1912’de açtığı ilk şapka ve aksesuar mağazasından 1920’lere kadar, Gabrielle 'Coco' Chanel Paris, Fransa’da premier moda tasarımcılarından biri mertebesine ulaştı. Korse’yi rahatlık ve gündelik elegansla değiştiren tasarımlarının ana temasını, basit takımlar ve elbiseler, kadın pantolonları, moda mücevherat, parfüm ve tekstil oluşturdu.
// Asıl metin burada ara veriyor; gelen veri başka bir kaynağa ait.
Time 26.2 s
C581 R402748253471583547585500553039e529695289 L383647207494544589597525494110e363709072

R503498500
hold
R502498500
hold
Doğum tarihinin 1893, doğum yerinin Auvergne olduğunu iddia ediyordu; ama gerçekte 1883’te Saumur’da doğmuştu – annesi Gabrielle’in doğduğu yoksullar evinde çalışıyordu, ve Gabrielle sadece 6 yaşındayken babasını 5 çocukla bırakarak ölmüştü, babası ise kısa süre sonra çocuklarını, akrabalarının bakımına terk etmişti.
1905-1908 arasında kısa süreli kafe ve konser şarkıcılığı sırasında edindiği Coco adını benimsedi. İlk önce zengin bir subayın, daha sonra İngiliz bir sanayicinin metresi olarak, bu hamilerden edindiği kaynakla 1910’da Paris’te ilk şapka ve aksesuar dükkanını açtı, daha sonra Deauville ve Biarritz’e de genişledi. Bu iki adam ona sosyete hanımlarından müşteri bulmasında ve basit şapkalarının popüler olmasında da yardımcı oldular.
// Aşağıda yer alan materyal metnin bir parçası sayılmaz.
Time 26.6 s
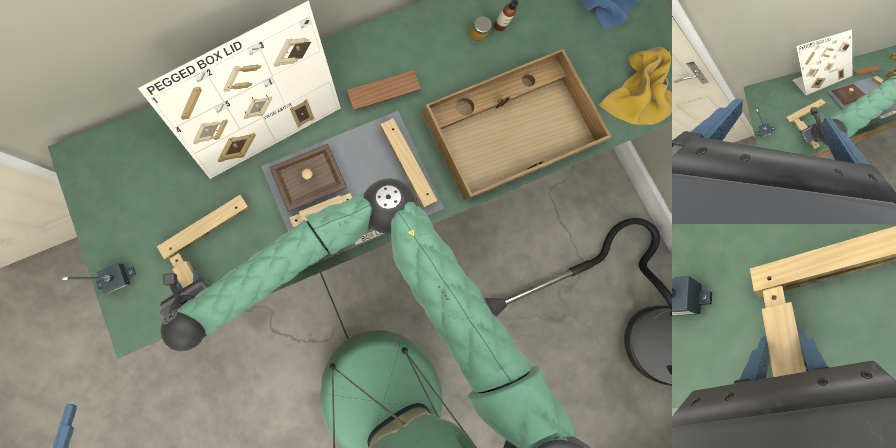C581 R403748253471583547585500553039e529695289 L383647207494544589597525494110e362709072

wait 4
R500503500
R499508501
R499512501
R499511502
Kısa sürede modaya da geçerek Fransız moda dünyasında bir ilk olarak jarseyi kullanmaya başladı. 1920’lerde, moda evi oldukça genişlemiş, “küçük erkek çocuğu” görüntülü askılı elbiseleri moda trendi oluşturmuştu. Rahat modası, kısa etekleri ve gündelik görüntüleri önceki on yıllarda popüler olan korse modasıyla keski bir tezat oluşturuyordu. Chanel kendi de erkeksi giyinmekte, diğer kadınların liberal buldukları daha rahat modaları adapte etti.
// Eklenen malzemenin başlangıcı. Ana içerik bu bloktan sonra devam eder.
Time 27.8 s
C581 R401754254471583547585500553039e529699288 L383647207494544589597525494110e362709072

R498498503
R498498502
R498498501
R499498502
1922’de Chanel çok popüler olan ve öyle kalan Chanel No. 5 adlı parfümünü piyasaya sürdü, halen de Chanel şirketi için karlı bir ürün olmaya devam etmektedir. Pierre Wertheimer parfüm işinde 1924’de ortağı oldu ve belki aynı zamanda sevgilisi oldu. Wertheimer şirketin %70’ine; Coco Chanel %10’una, arkadaşı Bader ise %20’sine sahipti. Wertheimer’ler parfüm şirketini kontrol etmeye bugün de devam ediyorlar. Coco Chanel kendi imzasını taşıyan yünlü örme ceketi 1925’de ve "küçük siyah elbise" imzasını 1926’da çıkardı. Modalarının çoğunun uzun süreli etkisi vardı ve yıldan yıla bu çok değişmedi – hatta nesilden nesile de.Onun hikayesi aslında tam bir Cinderella hikayesiydi. Annesi o altı yaşındayken öldüğü için, babası tarafından terkedildiği yetimhanede büyüdü. Azmi, zekası, kendine özgü güzelliği ve karizması ile kendini Paris sosyetesinin içine dahil etmeyi başardı. Bununla yetinmedi kendinden bir marka oluşturdu. Bahsettiğim insan Coco lakaplı Gabrielle Chanel. Gabrielle ‘Coco’ Chanel tam otuz dört sene önce hayata gözlerini yummasına rağmen, Chanel efsanesi hala devam ediyor. Moda tarihini rahatlıkla Chanel öncesi ve Chanel sonrası diye ikiye ayırabiliriz. Chanel, kadınları yüzyıllardır mahkum oldukları korselerden kurtararak onlara rahatlıktan ödün vermeden de şık olunabileceğini öğretti. Chanel’den önce siyah sadece cenazeler için kullanılan bir renkken, Chanel’in cesur yaklaşımıyla siyah, kadınların şık olmak için başvurdukları bir renk haline geldi. Chanel’in moda tarihindeki önemi, New York Metropolitan Müzesi'ndeki Chanel sergisi ile bir kez daha gözler önüne seriliyor. Serginin şerefine 2 Mayıs 2005’de düzenlenen The Costume Institute Benefit Galasının son zamanlarda New York’ta verilen en önemli davet olduğunu söylersek abartmış olmayız. Bu önemli geceye katılabilmek için gerek jet set mensupları ve gerek Holywood yıldızları arasında, aylar öncesinden kıran kırana bir mücadele başlamıştı. Serginin sponsorlarından biri Condé Nast olduğu için galaya katılacak bütün davetliler tek tek Vogue’un ünlü editorü Anna Wintour’un onayından geçti. Gala’nın onur konukları arasında Karl Lagerfeld ve Chanel’ın yeni yüzü Nicole Kidman 'da vardı. Galaya katılan diğer ünlüler arasında Oscar ödüllü yıldız Jennifer Connelly, Vanessa Paradis, George Bush’un kuzeni Lauren Bush. Naomi Watts ve efsanevi şarkıcı Jane Birkin’in kızı Lou Doillon ilk göze çarpanlar.